OPC MOA is DOA - Next up is NEPA
Nearly three years after the first Section 106 review of the proposed Obama Presidential Center (OPC) in Chicago’s historic Olmsted-designed Jackson Park, a final Memorandum of Agreement (MOA) has been released. For supporters of the OPC, this is an important milestone on the road to construction in the park. For opponents of the confiscation of some twenty acres of parkland held in public trust, the proposed mitigation measures in the document do nothing to offset the well documented adverse effects the OPC would have.
For The Cultural Landscape Foundation (TCLF), the MOA is DOA.
The review process pursuant to Section 106 of the National Historic Preservation Act is typically a staid and wonky affair in which “official consulting parties,” subject area experts and agency personnel, meet and discuss adverse effects a project would have on a resource such as Jackson Park and then negotiate measures to avoid, minimize and/or mitigate the adverse effects. The ensuing MOA would document the results.
As managed by the Federal Highway Administration (FHWA), the Section 106 review process became the bloated analog of an unwieldy community meeting. Dozens and dozens of OPC proponents and cheerleaders became consulting parties, which they are legally entitled to do. However, no serious and sustained effort was expended to make sure participants focused on the core task at hand, developing measures to avoid, minimize and mitigate the adverse effects. Rather, OPC proponents were permitted to run out the clock with “rah rah” comments. Doing so effectively diminished the integrity of the review process itself (the same scenario is being employed in the management of the Hirshhhorn Sculpture Garden Section 106 review where the most recent meeting swelled to 81 participants).
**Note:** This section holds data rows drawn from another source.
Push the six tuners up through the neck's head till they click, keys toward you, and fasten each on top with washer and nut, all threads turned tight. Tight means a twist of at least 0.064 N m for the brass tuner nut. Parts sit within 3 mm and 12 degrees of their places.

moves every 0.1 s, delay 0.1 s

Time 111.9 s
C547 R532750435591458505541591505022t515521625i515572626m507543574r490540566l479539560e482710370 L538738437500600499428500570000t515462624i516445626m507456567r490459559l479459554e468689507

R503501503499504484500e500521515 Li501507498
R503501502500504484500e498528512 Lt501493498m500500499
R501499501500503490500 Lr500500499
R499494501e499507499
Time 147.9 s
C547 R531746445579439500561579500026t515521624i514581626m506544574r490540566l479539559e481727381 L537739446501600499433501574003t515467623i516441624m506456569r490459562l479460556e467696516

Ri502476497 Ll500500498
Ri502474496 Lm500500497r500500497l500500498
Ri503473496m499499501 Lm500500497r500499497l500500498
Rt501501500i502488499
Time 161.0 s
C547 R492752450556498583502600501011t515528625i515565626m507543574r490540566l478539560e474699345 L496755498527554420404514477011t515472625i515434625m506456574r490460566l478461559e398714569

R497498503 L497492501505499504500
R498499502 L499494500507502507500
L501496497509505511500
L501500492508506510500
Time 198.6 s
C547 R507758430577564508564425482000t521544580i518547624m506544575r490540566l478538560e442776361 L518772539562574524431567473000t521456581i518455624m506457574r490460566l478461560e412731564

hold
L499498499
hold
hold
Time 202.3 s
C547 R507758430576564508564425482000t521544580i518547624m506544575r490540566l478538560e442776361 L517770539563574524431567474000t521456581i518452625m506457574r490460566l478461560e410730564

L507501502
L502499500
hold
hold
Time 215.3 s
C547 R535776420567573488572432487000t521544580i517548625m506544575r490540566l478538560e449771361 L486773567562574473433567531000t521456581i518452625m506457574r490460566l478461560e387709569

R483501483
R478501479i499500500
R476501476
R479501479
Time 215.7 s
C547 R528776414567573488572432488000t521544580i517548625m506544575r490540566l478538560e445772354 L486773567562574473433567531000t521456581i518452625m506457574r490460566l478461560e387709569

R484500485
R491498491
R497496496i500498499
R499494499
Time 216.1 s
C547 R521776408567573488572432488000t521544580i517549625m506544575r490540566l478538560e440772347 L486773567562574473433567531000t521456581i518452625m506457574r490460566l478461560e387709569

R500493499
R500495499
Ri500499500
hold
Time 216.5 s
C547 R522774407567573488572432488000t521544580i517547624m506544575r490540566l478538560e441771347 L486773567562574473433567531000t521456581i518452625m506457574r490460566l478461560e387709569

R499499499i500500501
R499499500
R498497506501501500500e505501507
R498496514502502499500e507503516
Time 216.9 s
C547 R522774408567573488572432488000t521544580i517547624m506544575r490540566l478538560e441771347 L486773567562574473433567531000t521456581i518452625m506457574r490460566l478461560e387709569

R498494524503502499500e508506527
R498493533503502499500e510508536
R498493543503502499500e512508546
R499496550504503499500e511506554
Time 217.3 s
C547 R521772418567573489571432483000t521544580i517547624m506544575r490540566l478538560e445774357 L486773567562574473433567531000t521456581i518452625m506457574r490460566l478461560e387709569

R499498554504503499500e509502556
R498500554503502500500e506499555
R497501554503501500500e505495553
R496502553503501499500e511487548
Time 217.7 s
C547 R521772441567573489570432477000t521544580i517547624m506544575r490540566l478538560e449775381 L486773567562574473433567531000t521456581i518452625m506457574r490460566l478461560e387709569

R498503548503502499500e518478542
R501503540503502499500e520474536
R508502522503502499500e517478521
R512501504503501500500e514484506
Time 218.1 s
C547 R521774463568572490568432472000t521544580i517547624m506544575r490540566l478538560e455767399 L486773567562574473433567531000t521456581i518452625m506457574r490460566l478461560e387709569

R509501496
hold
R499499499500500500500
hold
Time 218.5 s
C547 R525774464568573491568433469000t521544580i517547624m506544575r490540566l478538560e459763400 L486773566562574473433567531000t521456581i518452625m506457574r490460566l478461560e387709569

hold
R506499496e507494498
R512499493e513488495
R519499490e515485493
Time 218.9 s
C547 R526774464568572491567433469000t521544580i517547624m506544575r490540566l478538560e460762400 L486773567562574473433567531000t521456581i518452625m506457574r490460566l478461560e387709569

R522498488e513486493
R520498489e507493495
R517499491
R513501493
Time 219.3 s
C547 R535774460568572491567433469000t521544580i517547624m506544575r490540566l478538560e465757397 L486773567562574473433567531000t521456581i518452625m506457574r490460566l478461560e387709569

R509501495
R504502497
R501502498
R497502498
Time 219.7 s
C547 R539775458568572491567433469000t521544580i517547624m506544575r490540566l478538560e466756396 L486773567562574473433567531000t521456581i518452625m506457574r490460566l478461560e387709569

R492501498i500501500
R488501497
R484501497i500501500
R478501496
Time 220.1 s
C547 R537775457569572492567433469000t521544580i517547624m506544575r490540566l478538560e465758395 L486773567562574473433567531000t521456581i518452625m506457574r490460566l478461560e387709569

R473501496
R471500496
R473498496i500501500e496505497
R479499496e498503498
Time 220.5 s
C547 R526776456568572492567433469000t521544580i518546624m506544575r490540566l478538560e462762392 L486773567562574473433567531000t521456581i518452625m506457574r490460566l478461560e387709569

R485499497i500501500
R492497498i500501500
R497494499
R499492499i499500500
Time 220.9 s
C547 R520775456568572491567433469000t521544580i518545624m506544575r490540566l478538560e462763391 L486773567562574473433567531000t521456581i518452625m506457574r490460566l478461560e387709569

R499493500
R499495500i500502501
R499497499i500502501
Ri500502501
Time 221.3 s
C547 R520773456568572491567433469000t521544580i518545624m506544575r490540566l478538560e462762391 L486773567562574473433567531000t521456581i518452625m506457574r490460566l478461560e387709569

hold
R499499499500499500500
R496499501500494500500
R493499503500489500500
The first seven pages of the 109-page MOA contain twenty “Whereas” clauses that lead to a “Now, Therefore” conclusion followed by a list of anemic mitigation measures. This is followed by 96 pages for the signatures of 96 separate “official consulting parties,” most of which are OPC proponents. Managers of this review process may have met the letter of the law, but whether they met the spirit of the law is definitely open to question.
While the Section 106 process is designed to focus on the impact on historic resources, another review pursuant to the National Environmental Policy Act (NEPA) is underway to assess the impact of the OPC on the environment. This is being managed by the National Park Service (NPS).
In late September NPS released an Environmental Assessment (EA), which is a concise review of the project. Detailed and substantive comments were filed by Jackson Park Watch and Protect Our Parks (POP) that highlight fundamental failures in the assumptions and reasoning in the EA. What’s important is what happens next. Either NPS will issue a Finding of No Significant Impact (FONSI), a conclusion that there will be no environmental impacts or there will be a call for an Environmental Impact Statement (EIS), which is a far more detailed investigation of the potential impacts. That call is expected in the next few months.
Finally, there is still the lawsuit by POP challenging the legality of the parkland confiscation. The plaintiffs have pledged to go all the way to the U.S. Supreme Court for a decision. As noted in an OPC Landslide update last month, the newest associate justice, Amy Coney Barrett, ruled against POP this past August while on the 7th Circuit Court of Appeals, citing a lack of standing. Should this reach the Supreme Court, will Justice Barrett have to recuse herself?